Yesterday I watched John Cassavetes, and I’d never really dug into his work before. It was sensational. I wish I’d have caught it back then, in my gluttonous days, but then I might not have appreciated it so much. I appreciate it because it aligns with my sensibilities now as a creator. I’m a creator now, not a consumer, because once you’re burned out on ingesting it you go into manufacturing. So I reconnected with my love of that pure art, the art attached to — here. Pause, and let me take a detour so I can make an appropriate comparison…
I used to wear these Dockers sweaters, because I thought they looked cool. No idea why. They were yuppie sweaters, and I’d go pick them out. They were like caramel colored, with strange striped patterns. I think I thought I looked sophisticated. I was also a fan of boots; Timbaland style, but actually the brand was LUGZ. I saw them advertised on TV and thought they were grand, so I’d wear those too. Then I’d wear my Lee pipes and various other baggie pants, with a DC shoes beanie. So really, it was a cobbled together style of my own design. I remember a very eclectic girl Willow telling me “I thought you were wearing those sweaters to be ironic.” No, the thought hadn’t crossed my mind. I wore it all because I loved it all, and it made me feel good.
And I connect this to art, because, at a certain time there was a purity to my consumption. I watched artists who made choices based on what they loved to the fucking bone. There was no compromise.
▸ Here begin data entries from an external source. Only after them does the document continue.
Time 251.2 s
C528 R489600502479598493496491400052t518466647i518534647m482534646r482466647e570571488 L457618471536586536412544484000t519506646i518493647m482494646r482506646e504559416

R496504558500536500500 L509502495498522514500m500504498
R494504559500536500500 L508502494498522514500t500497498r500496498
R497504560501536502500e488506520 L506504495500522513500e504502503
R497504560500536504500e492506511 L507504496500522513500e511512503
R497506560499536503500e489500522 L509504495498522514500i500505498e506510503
I remember being that kind of guy. John Cassavetes made me remember being that guy. I was thinking about it today — man, if I ever made a soundtrack to my movie, why not use the saxophone? I used to play the saxophone, and I used to love the saxophone. Who says I can’t use the fucking saxophone?
And so anyways, I had an inkling of this feeling, and then I looked up John Cassavetes on spotify, and I ended up finding this very unique playlist. I popped it on, and every single song was something different, something I’d never heard. I was instantly reminded of the Amazon movie recommendation lists.
This was a six-hour playlist curated by someone, who’s spent a lifetime (or decent amount of time, anyways) digging into music, more and more obscure, connected in some way to something earlier on in the journey that they embarked upon. I loved it. This is why the internet is great. All of my emotions came flooding back tenfold; the joy of diving into the deep end with my interests and not giving a fuck what anyone thinks. Finding one thing I like, then going levels beyond to find another, and another, until you’re in your own little world. How awesome.
The internet gets blamed for a lot of bad stuff, and it’s mostly true. However, the internet is also replete with priceless jewels; of people longing to share their deepest joys and obsessions. The Katie’s and the Caseys are out there, and they’re willing to share what they’ve gathered. I’m starting to feel like a consumer again. It’s a dazzling feeling, like being reborn.